Este poeta genial nacido en Roma, inventor del concepto “surrealismo”, contestatario, antimilitarista, feminista y erotómano, que fue incluso encarcelado tras el robo de la Gioconda en el Louvre –junto a su amigo Picasso, por cierto-, se ha presentado voluntario para luchar por Francia en 1914, al estallar la Primera Guerra Mundial. Apollinaire es italiano, su país no está en guerra, y él ha sobrepasado ampliamente la edad militar, pero aun así se va al frente. En 1916 recibe una herida grave en la cabeza de la que nunca terminará de curarse, pero lo importante es que logra sobrevivir dos años en el infierno de las trincheras. Sin embargo no aguantará más de dos días frente al virus de la gripe.

Es como si unos crueles dioses hayan decidido en su Olimpo acabar con el hombre. La Gran Guerra, que luego llamaremos Primera Guerra Mundial, ha supuesto la mayor masacre de la humanidad, unos nueve millones de muertos en los campos de batalla, y cuando termina ese matadero, solapándose por unos meses con él, comienza el de la gripe, que multiplica alegremente –valga la contradicción- el número de fallecidos: 25 millones, 30, 40, 50 millones… Los cálculos varían ampliamente, pero lo cierto es que faltan datos de zonas muy pobladas como China. Solamente en la India hay siete millones de muertos, y un millón en la poco poblada África Occidental Francesa. En Oceanía fallece la cuarta parte de la población y en Estados Unidos, solamente en octubre de 1918, coincidiendo con el último mes de la guerra, hay 200.000 muertes.

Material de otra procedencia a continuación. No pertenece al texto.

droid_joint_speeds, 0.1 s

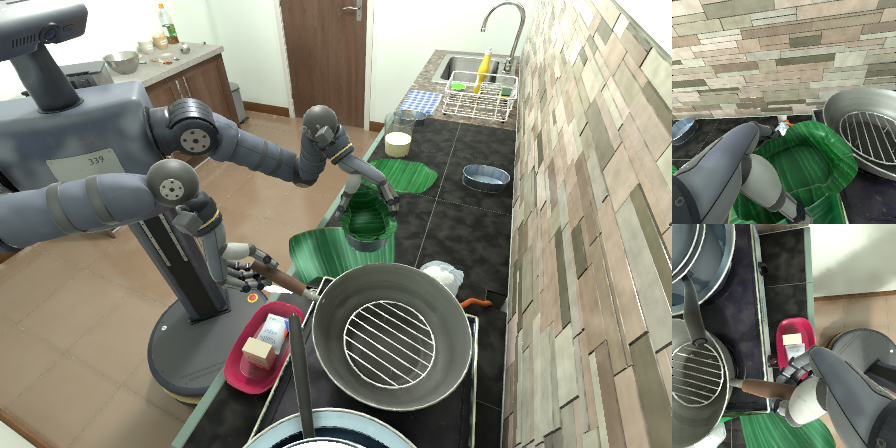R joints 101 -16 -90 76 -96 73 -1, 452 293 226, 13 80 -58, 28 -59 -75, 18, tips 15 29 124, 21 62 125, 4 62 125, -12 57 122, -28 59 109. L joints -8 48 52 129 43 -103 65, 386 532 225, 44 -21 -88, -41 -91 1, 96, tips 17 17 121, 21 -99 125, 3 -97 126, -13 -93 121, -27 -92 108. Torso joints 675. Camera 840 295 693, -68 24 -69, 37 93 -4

Ojo a Estados Unidos, porque las últimas investigaciones del Smithsonian Institute apuntan a que allí está el foco inicial de la pandemia. Su cifra de víctimas mortales, 650.000, es relativamente baja –en comparación con la India, por ejemplo- pero lo peor es que son los americanos los que, con su mejor intención, traen la plaga a Europa. En 1918 entran en combate un millón de soldados estadounidenses. Les llaman los doughboys, los chicos de los donuts (doughnuts, en inglés) y son un factor decisivo para inclinar la balanza a favor de los Aliados. Sin ellos no se sabe cómo habría acabado la Gran Guerra.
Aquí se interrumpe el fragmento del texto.